MACROSCOPE
The Soul of Science
Michael Shermer
The Pleasure of Purpose
How can we attain deep-time awareness and global consciousness when
our sense of purpose is grounded in an ancient evolutionary
heritage? Thomas Jefferson suggested one answer in a letter to
Thomas Law in 1814: "These good acts give pleasure, but how it
happens that they give us pleasure? Because nature hath implanted in
our breasts a love of others, a sense of duty to them, a moral
instinct, in short, which prompts us irresistibly to feel and to
succor their distresses." Scientific research supports this
proposition. Experiments with the "prisoner's
dilemma"—a game in which one person's cooperation or
defection elicits a varying payoff depending on whether the other
person cooperates or defects—reveal that subjects adopt a
cooperative strategy after multiple rounds, particularly when they
can interact to establish trust. Usually, the most selfish thing to
do—that is, gain the most in the long run—is to begin by
trusting and cooperating, and then do whatever your partner does.
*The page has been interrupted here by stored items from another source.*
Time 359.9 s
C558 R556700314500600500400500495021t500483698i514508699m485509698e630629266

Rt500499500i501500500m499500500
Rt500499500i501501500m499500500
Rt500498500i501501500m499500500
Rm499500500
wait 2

Trust ... with verification.
Our brains reinforce cooperative behavior. In one study by James
Rilling and colleagues at Emory University, subjects that played the
prisoner's dilemma while undergoing functional magnetic resonance
imaging (fMRI) showed that cooperation activated the same brain
areas as desserts, cocaine, beautiful faces and other pleasures.
These responsive areas, the anteroventral striatum (the so-called
"pleasure center," for which rats will endlessly press a
bar to have it stimulated, even foregoing food) and the
orbitofrontal cortex (related to impulse control and reward
processing), are rich in dopamine, a neurochemical related to
addictive behaviors. Tellingly, the cooperative subjects reported
increased feelings of trust toward and camaraderie with their game
partners. In addition to dopamine, neuroscientists believe that
oxytocin—a hormone produced during eating, breast feeding and
sexual orgasm—plays a vital role in human bonding and
prosocial behaviors. Can we use this knowledge to accentuate
purposeful behavior at the personal and global levels?